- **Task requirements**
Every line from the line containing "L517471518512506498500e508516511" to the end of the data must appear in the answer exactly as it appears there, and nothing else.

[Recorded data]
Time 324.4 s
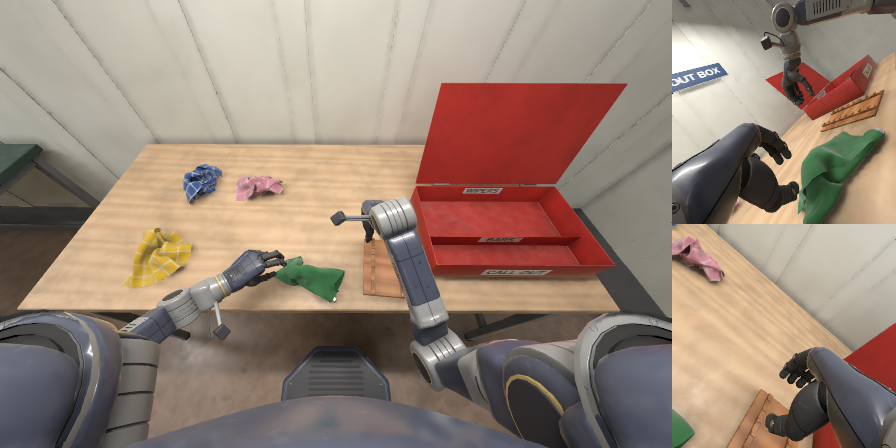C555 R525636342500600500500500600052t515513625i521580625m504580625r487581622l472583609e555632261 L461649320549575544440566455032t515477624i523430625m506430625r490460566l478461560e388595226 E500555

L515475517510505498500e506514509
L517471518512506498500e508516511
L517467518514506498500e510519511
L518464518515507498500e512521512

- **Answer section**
L517471518512506498500e508516511
L517467518514506498500e510519511
L518464518515507498500e512521512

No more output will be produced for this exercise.